Querido Diário, tudo isso é uma atentado contra família,
carinho, maturidade e passa a ser substituído com um grande investimento de
ternura em seres com atividades inventadas. É difícil entender este
comportamento mas parece-me que deveria ser respeitado como um direito de
recriar uma família com o aconchego amoroso necessitado por todo o adulto
maior... beijos e abraços Diário Querido...se não falo contigo, com quem falo
então...?
Professor Doutor Raul Iturra, Catedrático Emérito do
ISCTE-IUL
Texto Editado por Claire Smith, Antropóloga
Barra Mansa, Fevereiro 2025
2 comentários:
Caro Amigo Angel. Acabo de pensar que o seu diário deveria vir assinado por Raul Angel Iturra.
Quanto ao seu português, discordo de que tem erros. Penso que a escrita, enquanto expressão artística, deve ser o mais livre possível. Assim, como um poema, ou uma pintura. Quem as lê, observa, nunca percebe tudo o que lá está, é sempre uma interpretação...

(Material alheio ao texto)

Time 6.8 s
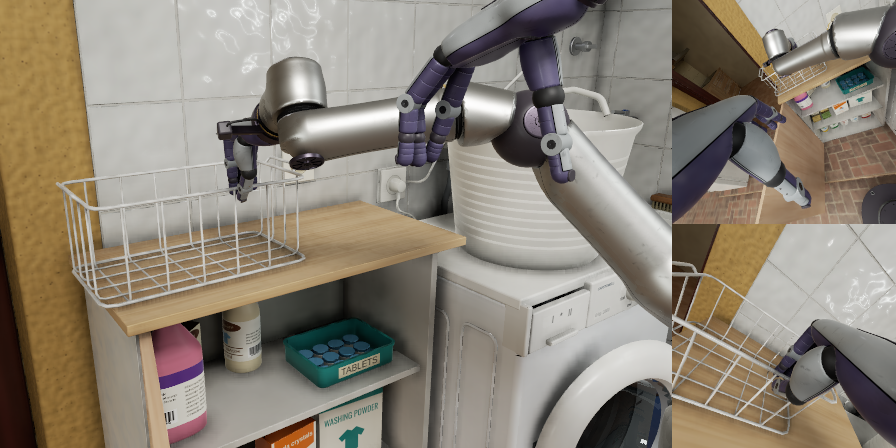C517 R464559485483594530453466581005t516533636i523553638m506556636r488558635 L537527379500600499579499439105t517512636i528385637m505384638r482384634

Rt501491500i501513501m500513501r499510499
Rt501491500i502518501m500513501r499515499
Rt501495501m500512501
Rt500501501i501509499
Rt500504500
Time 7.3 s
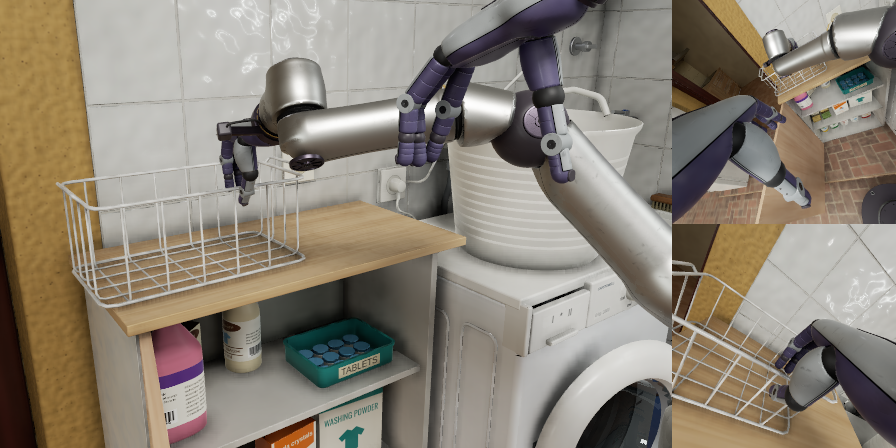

Como sempre, acho o seu texto muito bom, profundo e interventivo no melhor sentido da palavra. Gosto do jeito como escreve, muito ao jeito dos surrealistas que lhe chamavam "escrita automática". Gosto muito, porque vem, sobretudo, do coração... e como o seu intelecto tem um treino de muitos anos, apuradíssimo, juntar cabeça e coração é o mesmo que juntar ciência e poesia. Numa palavra: brilhante.
Texto triste, o deste mês.
Excelente o registo etnográfico da oralidade.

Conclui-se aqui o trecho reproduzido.